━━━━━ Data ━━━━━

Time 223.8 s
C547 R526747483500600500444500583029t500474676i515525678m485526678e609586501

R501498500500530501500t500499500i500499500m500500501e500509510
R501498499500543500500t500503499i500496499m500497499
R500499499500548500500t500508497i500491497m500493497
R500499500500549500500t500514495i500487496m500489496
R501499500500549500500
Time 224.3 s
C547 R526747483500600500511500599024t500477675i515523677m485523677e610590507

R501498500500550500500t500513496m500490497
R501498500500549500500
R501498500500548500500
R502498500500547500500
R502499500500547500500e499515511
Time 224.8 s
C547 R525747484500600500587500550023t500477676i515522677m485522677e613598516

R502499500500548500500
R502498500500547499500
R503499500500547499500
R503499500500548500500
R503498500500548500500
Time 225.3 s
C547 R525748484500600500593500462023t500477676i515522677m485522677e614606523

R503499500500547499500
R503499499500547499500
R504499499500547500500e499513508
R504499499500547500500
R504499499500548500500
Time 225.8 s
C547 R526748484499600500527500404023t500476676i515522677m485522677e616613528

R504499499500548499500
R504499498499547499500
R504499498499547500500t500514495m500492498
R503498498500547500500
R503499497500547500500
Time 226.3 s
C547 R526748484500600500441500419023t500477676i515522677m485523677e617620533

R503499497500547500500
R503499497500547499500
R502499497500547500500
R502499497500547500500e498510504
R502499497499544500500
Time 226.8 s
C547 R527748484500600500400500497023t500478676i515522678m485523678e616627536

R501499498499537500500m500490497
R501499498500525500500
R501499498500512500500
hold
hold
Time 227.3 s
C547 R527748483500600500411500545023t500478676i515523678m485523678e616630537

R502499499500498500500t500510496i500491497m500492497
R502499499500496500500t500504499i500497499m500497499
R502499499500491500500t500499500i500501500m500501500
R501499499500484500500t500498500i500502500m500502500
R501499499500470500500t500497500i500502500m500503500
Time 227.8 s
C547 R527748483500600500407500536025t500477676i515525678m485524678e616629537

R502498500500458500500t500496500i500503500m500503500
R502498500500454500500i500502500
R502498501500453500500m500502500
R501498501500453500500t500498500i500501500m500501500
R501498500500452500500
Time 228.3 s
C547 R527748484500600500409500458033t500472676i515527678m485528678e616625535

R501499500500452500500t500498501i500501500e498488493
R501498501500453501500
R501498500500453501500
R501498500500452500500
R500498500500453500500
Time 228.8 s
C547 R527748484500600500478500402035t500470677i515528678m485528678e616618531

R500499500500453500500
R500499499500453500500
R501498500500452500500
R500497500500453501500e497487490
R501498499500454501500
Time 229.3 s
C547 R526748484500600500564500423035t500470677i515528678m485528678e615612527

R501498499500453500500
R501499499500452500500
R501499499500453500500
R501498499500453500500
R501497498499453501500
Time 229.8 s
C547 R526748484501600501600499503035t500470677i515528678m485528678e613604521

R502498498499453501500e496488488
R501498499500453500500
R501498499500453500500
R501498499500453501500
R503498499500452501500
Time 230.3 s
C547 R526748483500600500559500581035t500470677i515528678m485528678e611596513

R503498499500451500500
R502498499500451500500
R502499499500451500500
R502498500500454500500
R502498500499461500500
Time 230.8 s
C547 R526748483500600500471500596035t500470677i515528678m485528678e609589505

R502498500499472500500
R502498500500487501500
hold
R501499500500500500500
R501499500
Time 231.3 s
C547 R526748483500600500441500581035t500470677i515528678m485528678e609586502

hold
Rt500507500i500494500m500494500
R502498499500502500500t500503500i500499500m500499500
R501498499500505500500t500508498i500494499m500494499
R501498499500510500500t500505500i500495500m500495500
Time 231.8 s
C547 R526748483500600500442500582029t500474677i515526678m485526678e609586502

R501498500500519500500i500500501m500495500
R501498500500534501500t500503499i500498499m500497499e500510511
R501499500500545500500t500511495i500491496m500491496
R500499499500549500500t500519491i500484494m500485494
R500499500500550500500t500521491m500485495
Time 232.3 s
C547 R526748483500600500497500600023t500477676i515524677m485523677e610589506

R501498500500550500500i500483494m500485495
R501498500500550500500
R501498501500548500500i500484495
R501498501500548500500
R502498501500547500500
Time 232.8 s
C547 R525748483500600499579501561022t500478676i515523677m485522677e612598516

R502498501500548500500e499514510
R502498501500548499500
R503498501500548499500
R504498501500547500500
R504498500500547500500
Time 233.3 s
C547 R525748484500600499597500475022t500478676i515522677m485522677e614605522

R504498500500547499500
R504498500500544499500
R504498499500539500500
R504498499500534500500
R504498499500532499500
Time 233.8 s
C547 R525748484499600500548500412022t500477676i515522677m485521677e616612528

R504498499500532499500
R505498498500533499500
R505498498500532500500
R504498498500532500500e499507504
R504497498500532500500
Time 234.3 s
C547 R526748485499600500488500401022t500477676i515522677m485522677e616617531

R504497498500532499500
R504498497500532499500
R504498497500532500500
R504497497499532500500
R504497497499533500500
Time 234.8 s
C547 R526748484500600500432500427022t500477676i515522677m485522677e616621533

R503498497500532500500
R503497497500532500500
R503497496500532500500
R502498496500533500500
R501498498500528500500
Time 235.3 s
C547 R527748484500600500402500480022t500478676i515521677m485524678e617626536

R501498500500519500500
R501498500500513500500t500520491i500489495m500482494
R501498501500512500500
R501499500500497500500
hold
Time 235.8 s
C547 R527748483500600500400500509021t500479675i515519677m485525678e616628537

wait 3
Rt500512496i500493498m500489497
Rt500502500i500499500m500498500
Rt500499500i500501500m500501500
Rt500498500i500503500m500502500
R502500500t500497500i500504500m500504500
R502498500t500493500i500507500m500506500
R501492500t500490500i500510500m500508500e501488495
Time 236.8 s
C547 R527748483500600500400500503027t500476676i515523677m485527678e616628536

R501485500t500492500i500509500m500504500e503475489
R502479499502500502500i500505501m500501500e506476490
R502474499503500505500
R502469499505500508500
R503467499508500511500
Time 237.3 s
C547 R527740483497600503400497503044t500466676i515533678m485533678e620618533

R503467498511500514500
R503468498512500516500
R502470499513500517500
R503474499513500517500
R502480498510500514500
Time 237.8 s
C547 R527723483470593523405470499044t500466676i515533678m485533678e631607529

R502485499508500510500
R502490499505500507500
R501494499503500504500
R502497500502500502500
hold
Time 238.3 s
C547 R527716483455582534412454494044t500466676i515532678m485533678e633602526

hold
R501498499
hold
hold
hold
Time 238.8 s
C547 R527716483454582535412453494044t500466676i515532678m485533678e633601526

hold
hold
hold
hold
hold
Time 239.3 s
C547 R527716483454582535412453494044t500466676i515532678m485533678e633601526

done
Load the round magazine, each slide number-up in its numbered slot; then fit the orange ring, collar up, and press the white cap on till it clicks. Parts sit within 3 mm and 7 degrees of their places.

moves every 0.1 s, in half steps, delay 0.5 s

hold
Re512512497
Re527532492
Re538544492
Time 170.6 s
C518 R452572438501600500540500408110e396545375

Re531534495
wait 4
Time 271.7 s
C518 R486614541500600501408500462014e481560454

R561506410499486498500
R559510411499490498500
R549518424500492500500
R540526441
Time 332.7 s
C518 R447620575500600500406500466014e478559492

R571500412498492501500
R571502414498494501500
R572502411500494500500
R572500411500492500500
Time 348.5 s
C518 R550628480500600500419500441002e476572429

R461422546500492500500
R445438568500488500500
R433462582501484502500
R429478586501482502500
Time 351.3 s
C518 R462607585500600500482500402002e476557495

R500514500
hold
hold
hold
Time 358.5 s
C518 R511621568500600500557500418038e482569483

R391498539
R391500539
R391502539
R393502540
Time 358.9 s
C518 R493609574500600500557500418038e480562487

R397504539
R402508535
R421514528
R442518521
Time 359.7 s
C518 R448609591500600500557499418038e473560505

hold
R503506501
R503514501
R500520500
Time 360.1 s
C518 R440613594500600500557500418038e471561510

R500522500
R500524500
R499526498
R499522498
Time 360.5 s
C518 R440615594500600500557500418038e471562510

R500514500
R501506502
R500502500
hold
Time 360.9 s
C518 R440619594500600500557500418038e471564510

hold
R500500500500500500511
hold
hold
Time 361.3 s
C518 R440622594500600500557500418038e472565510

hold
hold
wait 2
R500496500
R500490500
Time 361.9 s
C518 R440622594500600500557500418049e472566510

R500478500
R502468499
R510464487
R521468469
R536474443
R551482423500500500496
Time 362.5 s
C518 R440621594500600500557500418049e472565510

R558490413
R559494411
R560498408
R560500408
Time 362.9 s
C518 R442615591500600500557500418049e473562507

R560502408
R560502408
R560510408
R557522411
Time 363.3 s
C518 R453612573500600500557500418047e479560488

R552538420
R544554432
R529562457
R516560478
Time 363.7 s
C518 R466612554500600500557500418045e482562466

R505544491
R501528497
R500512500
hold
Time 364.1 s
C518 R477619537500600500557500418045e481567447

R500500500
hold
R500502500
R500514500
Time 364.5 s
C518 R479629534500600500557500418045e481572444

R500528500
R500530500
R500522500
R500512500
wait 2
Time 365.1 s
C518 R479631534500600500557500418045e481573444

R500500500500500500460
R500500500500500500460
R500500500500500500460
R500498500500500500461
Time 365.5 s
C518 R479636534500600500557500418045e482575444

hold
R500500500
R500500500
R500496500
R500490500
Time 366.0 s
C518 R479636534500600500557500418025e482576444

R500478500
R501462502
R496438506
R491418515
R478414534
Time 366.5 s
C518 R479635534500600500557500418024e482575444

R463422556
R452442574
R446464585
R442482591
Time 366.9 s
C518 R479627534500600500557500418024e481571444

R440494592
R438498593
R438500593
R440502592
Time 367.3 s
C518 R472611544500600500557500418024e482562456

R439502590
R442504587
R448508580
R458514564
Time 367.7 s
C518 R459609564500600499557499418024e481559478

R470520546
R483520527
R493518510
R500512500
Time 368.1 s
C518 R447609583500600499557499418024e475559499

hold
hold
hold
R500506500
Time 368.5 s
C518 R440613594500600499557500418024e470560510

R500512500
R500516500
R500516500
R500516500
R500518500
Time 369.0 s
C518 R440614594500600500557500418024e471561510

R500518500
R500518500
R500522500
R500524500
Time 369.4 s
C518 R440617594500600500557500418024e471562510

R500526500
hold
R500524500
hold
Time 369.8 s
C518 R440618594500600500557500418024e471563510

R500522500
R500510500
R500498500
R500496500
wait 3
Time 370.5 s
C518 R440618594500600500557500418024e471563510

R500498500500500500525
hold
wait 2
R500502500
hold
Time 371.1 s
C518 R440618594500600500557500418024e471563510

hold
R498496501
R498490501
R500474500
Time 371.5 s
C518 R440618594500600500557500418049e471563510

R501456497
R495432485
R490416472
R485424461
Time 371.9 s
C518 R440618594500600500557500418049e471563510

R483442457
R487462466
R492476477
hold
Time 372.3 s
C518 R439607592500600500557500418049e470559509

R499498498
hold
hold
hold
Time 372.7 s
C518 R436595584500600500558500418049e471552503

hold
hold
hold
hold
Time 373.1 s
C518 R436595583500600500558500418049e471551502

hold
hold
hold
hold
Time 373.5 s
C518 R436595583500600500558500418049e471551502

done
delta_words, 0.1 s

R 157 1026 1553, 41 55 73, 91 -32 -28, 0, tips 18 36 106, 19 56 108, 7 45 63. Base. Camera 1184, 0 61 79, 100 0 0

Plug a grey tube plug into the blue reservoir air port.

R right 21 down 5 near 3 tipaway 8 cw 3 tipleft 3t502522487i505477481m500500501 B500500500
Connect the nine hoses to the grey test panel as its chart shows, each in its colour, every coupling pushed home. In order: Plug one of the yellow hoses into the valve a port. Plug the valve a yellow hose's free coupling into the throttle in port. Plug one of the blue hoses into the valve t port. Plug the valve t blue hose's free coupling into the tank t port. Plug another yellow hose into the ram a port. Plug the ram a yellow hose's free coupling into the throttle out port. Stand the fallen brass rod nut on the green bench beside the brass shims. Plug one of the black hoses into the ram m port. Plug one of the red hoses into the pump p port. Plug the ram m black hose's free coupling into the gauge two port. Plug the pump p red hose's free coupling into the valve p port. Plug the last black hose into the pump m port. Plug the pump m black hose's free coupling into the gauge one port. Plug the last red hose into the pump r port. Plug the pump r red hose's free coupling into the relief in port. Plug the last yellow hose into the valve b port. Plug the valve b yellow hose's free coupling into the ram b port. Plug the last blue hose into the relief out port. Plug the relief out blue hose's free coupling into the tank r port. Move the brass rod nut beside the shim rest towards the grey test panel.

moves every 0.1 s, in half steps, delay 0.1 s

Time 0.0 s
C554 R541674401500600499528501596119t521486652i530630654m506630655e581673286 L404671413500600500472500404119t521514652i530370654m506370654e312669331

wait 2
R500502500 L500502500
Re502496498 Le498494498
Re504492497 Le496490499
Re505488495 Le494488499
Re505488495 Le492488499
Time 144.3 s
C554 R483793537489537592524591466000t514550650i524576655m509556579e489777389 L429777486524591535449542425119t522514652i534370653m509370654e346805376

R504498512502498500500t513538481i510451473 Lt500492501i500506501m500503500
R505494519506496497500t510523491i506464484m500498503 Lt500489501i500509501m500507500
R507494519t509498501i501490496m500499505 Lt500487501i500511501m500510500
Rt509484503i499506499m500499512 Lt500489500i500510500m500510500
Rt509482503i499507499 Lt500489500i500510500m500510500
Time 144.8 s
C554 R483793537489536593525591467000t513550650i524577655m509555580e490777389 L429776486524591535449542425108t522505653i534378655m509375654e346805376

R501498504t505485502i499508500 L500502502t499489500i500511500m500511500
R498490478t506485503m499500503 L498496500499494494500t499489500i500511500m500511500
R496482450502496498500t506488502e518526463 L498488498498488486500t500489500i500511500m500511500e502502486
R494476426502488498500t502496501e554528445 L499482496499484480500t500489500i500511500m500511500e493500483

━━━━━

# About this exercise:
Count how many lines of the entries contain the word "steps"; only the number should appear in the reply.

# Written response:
2